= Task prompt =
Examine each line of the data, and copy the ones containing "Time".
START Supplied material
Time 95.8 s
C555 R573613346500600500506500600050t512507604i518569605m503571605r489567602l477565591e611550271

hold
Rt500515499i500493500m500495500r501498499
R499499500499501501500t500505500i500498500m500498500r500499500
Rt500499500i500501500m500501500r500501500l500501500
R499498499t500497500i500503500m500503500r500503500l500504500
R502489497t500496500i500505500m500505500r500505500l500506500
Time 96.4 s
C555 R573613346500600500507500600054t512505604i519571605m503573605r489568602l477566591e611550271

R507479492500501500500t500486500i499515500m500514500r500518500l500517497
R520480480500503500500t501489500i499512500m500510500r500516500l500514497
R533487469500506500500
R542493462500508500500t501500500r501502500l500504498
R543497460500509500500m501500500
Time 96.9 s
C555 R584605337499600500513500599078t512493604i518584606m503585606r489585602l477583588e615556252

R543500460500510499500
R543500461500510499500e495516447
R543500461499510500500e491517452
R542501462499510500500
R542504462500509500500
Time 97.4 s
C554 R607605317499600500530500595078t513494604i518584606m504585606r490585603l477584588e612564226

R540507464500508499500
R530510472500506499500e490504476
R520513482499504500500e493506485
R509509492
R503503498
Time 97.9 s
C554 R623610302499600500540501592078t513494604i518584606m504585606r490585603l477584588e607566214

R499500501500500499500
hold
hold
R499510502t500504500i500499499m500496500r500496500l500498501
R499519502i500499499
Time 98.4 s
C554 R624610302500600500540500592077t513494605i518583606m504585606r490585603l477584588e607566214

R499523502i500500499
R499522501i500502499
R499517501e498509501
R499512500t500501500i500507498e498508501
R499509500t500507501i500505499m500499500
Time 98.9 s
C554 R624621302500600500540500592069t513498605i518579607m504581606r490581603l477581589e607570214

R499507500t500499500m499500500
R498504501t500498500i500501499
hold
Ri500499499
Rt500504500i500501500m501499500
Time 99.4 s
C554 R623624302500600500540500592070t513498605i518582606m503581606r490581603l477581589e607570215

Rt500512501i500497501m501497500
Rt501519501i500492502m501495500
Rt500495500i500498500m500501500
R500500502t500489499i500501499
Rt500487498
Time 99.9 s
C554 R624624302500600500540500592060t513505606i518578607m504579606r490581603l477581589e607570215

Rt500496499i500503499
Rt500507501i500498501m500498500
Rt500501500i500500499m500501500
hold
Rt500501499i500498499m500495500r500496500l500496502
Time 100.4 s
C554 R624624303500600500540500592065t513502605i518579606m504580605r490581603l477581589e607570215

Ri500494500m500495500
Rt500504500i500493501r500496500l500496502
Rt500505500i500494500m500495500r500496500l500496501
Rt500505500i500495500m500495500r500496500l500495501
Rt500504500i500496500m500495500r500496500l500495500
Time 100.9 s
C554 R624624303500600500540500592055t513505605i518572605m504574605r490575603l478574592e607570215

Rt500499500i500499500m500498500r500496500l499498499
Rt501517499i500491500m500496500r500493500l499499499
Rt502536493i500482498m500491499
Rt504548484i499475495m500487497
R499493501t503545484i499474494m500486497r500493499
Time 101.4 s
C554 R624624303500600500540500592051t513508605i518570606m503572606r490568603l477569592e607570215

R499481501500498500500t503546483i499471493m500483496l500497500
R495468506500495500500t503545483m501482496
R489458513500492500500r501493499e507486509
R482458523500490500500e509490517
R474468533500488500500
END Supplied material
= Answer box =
Time 95.8 s
Time 96.4 s
Time 96.9 s
Time 97.4 s
Time 97.9 s
Time 98.4 s
Time 98.9 s
Time 99.4 s
Time 99.9 s
Time 100.4 s
Time 100.9 s
Time 101.4 s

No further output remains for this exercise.